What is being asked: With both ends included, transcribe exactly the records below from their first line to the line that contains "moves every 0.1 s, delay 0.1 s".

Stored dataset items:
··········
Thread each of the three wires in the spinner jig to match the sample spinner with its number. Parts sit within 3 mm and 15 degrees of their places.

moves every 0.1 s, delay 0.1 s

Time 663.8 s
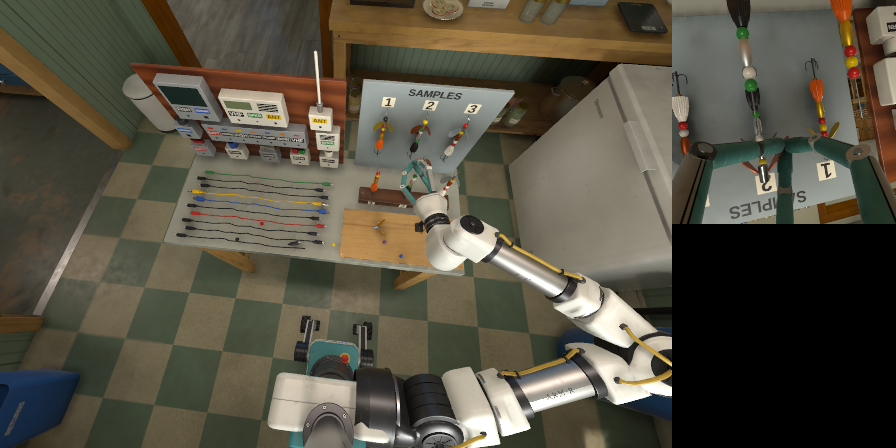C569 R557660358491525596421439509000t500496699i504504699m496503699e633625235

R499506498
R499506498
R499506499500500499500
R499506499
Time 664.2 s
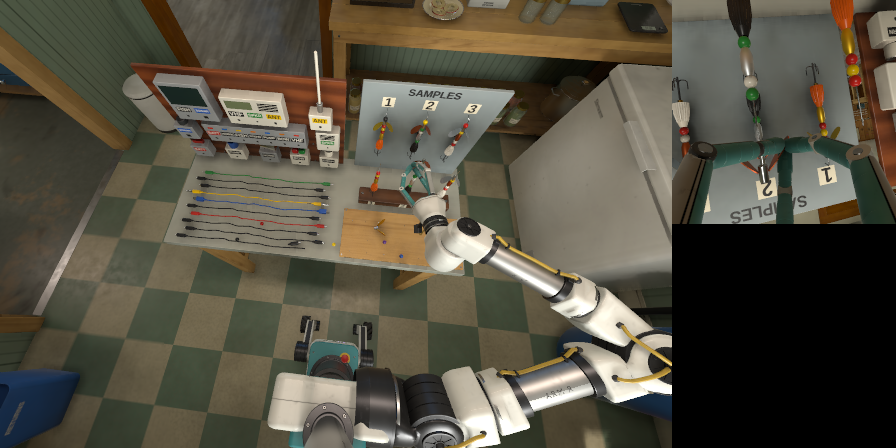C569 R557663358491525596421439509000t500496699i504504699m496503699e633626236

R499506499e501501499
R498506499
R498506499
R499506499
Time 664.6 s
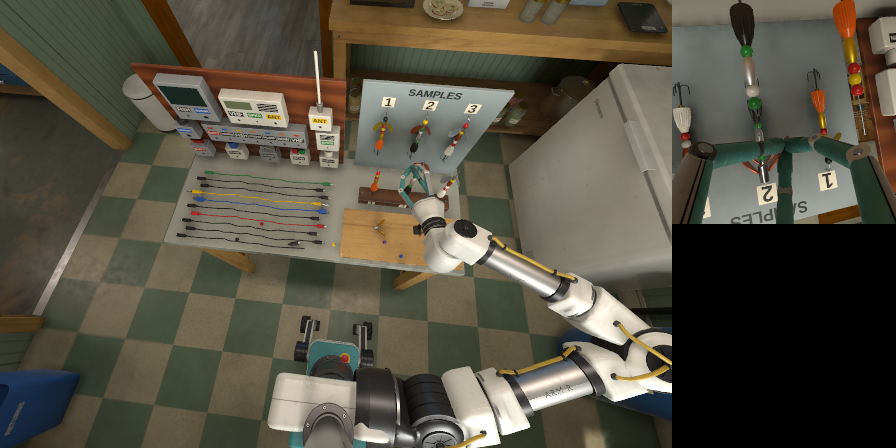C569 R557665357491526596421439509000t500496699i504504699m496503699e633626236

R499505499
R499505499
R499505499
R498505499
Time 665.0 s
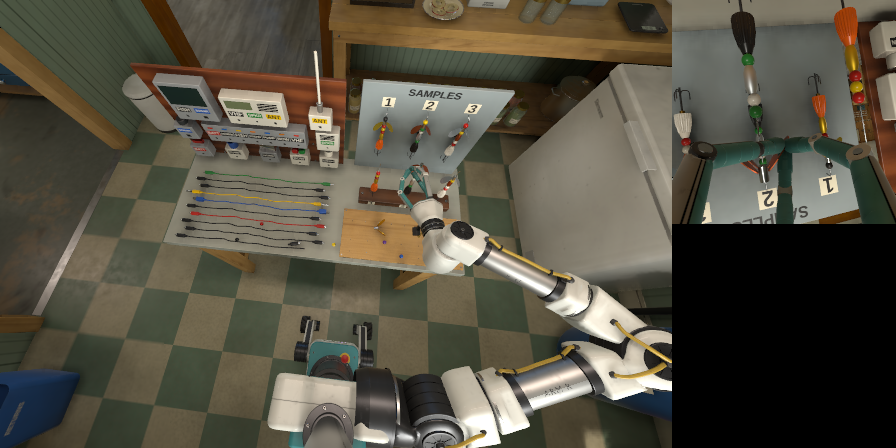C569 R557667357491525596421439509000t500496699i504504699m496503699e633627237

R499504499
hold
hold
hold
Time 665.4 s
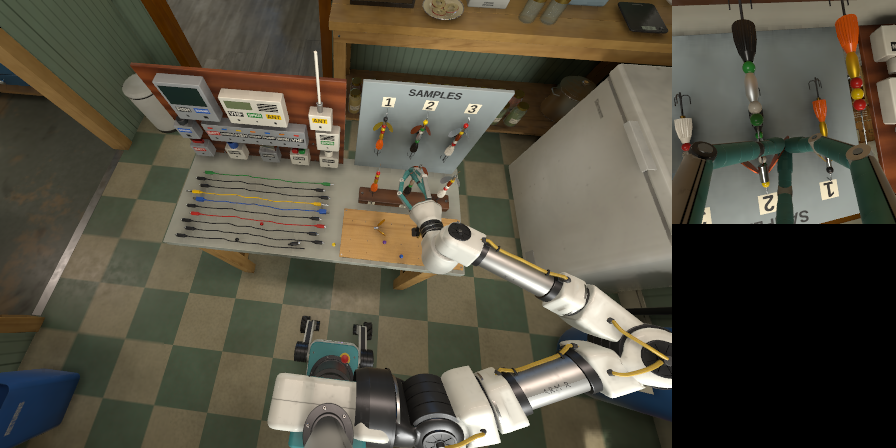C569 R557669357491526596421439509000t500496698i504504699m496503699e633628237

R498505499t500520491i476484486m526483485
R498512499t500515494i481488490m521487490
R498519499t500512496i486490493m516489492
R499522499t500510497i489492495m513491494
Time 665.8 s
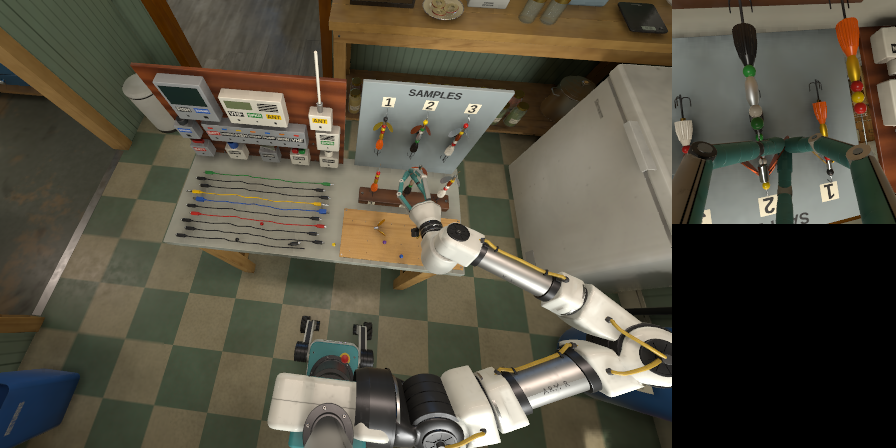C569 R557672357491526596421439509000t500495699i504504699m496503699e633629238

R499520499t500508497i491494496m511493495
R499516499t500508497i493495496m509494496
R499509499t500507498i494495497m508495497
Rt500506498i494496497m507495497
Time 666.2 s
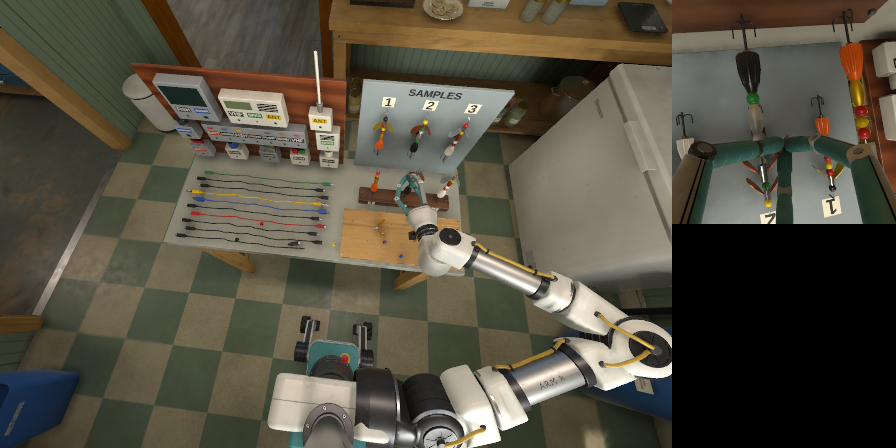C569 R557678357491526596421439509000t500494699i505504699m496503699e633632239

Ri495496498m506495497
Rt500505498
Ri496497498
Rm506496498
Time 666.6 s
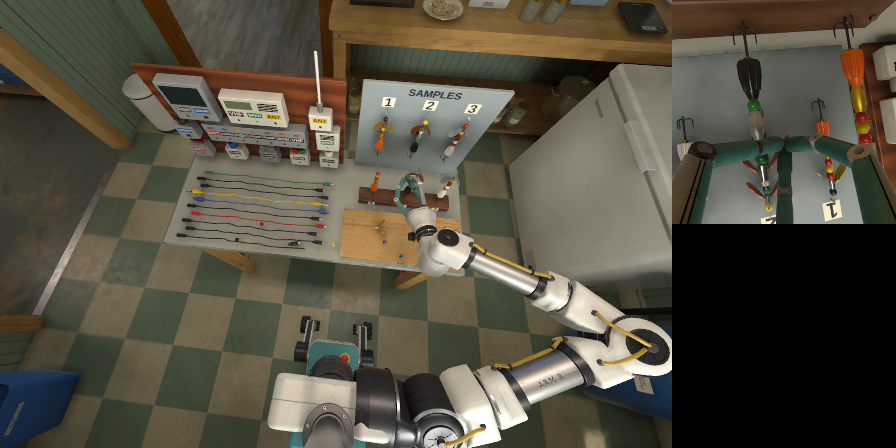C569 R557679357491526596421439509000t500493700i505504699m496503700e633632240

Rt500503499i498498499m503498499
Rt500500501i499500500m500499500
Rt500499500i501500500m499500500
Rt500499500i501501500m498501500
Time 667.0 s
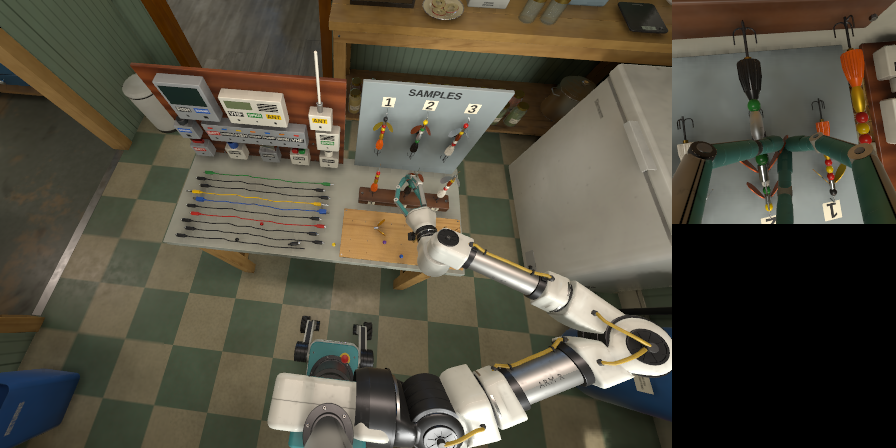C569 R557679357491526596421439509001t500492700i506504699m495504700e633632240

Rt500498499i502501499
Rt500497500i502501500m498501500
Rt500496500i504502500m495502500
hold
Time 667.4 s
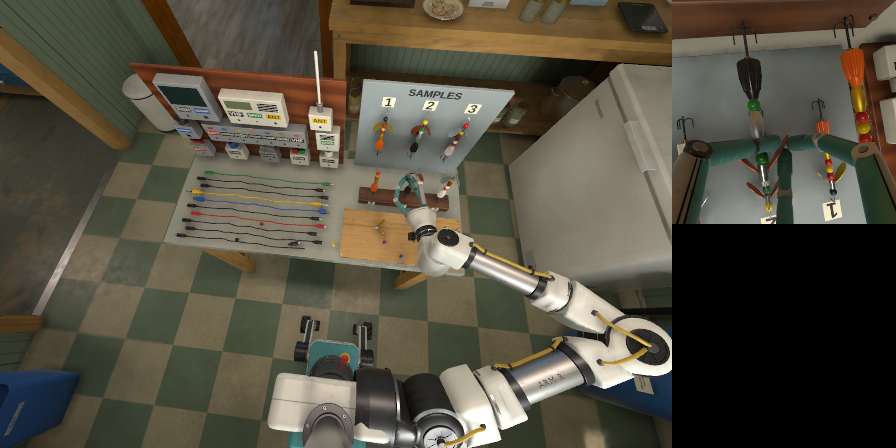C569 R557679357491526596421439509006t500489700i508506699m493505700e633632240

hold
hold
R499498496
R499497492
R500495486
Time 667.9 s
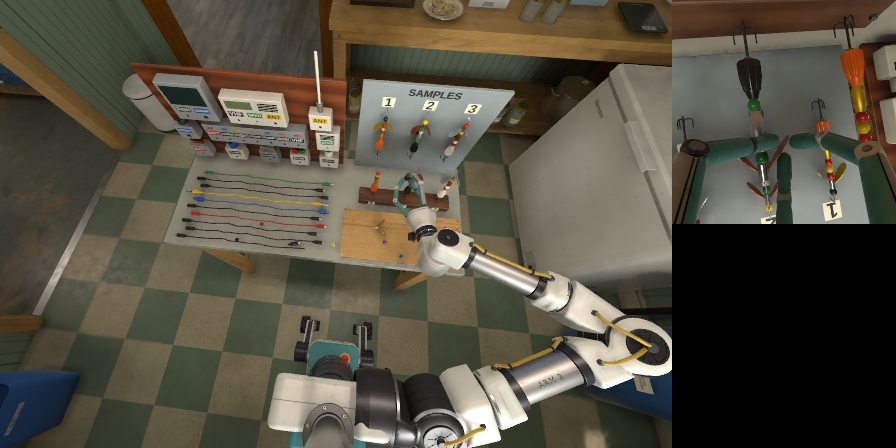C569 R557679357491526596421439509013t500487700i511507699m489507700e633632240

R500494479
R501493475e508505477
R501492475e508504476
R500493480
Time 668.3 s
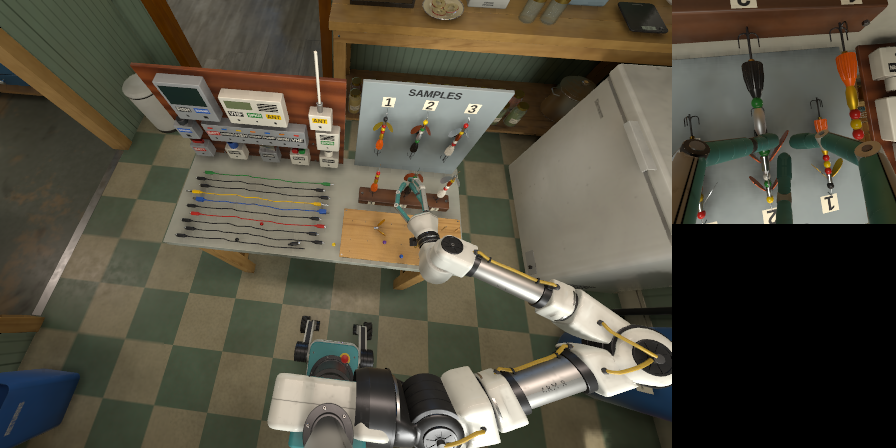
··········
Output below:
Thread each of the three wires in the spinner jig to match the sample spinner with its number. Parts sit within 3 mm and 15 degrees of their places.

moves every 0.1 s, delay 0.1 s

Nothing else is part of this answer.